This piece was written by Kelly Bishop, a Thought Catalog contributor.
Being a very happy, optimistic person with depression is a strange combination. When there is talk of someone struggling with depression, most people assume they’re miserable. They can’t laugh, they can’t smile, they can’t enjoy themselves, they don’t feel happiness.
Depression can be enveloping. It can take over your life and dictate your mood. It can make you think irrationally and feel unreasonable and make you feel completely and utterly alone in the world. But it’s possible to be a happy person with depression. I’m one of those people.
I am a naturally sad person. I can’t help it — it’s just who I am. No matter how much fun I may be having, or how happy I may feel, there is a permanent sadness lingering in the back of my mind. But I’ve learned to live with it.
I’ve come to terms with the fact that I will never feel as blissful as I once did when I was very young. I will always know too much and feel too much and hurt too much. I have a freakishly broad range of emotions and they can be hard to live with at times. But even though I’m a naturally sad person deep down, it doesn’t mean I can’t feel acute happiness and intense optimism. I am in a good mood a lot of the time. Even if I’m not, I’m able to get myself there and at the very least appear to be in one.
I don’t like feeling sad and being in a bad mood and I don’t like others to witness me in a bad mood. There is a really fucked up, dark side of me I don’t like people to see. Even as someone who has struggled with depression for as long as I can remember, it still irks me to see someone in a bad mood and be unable to snap out of it. I can obviously relate to someone who has an unknown source dictating their emotions without their control. It’s horribly frustrating and leaves you feeling defeated and broken.
Depression is a war within your own mind and it feels as though you are constantly losing. But I still refuse to let my depression control me. I refuse to let it put me in a permanently sorrowful state. I refuse to let it affect the people around me (for the most part).

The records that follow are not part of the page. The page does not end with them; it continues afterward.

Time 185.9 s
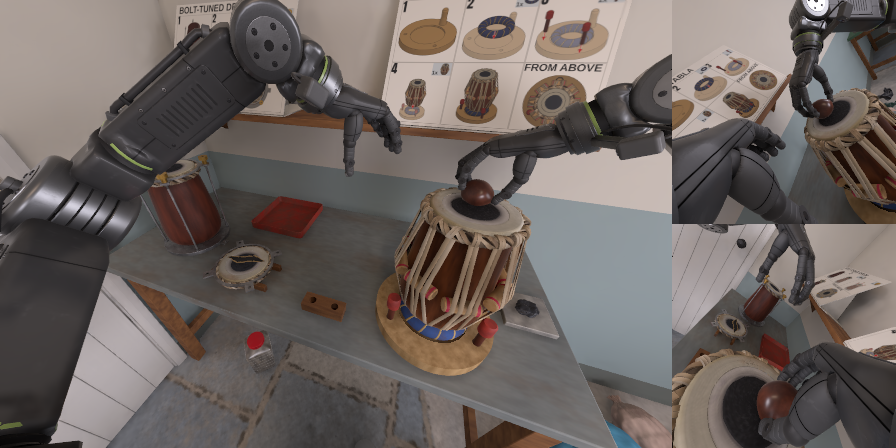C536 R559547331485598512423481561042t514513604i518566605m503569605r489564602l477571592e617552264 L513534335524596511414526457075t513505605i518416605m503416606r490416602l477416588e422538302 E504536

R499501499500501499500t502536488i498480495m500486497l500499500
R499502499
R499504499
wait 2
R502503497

I’m someone who is passionate and loves to laugh and smile and have a good time and I’m not going to ever let depression take that away from me.

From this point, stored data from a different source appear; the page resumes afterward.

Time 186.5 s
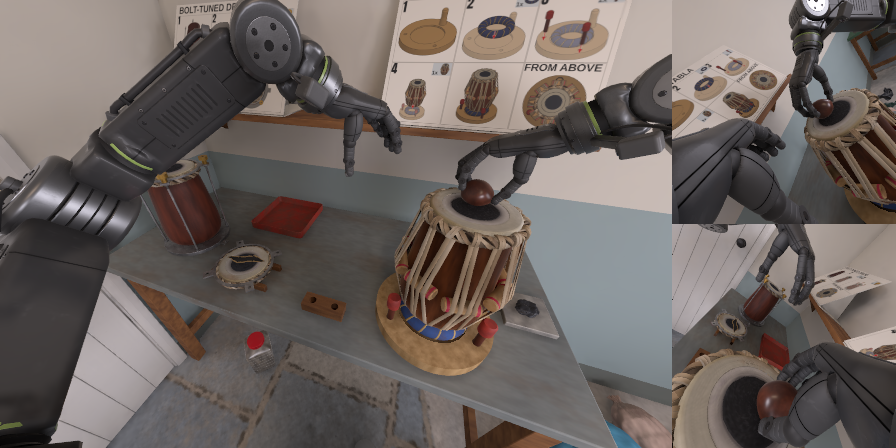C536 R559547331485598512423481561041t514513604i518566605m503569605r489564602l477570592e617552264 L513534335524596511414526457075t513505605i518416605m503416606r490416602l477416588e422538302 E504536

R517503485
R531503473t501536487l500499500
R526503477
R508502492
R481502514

It’s a very odd combination to live with, that’s for sure. When I have revealed to people that I struggle with depression, spent time in therapy and toyed with the idea of taking antidepressants for quite some time, they’re usually surprised. I don’t mope, I still smile and appear to be genuinely happy almost all the time – and that means I can’t have depression in their eyes.

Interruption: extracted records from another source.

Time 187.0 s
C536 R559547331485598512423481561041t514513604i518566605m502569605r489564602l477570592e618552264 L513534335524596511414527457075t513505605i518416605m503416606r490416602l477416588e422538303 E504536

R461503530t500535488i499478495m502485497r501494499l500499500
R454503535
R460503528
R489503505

But it’s what’s going on on the inside that really matters. And that is what no one can see. They don’t see how I am when I’m by myself. They don’t see any dark thoughts. How could the idea of suicide ever enter someone’s head who is always so cheery? Well, I’m here to tell you that just because you don’t see that darkness and gloominess on the outside, doesn’t mean it doesn’t exist somewhere deep on the inside.
Those who can feel the saddest and most fucked up feelings can also experience the most joyful and elated feelings. I appreciate what is around me more, and I can sympathize more with others who are in pain. Pretty much, you don’t have to appear wounded on the outside to actually be wounded on the inside. I’m happy, I’m positive, I’m optimistic and I’m depressed. But I live with it. The world is both a beautiful yet hauntingly dark place. And we have no choice but to accept that, right?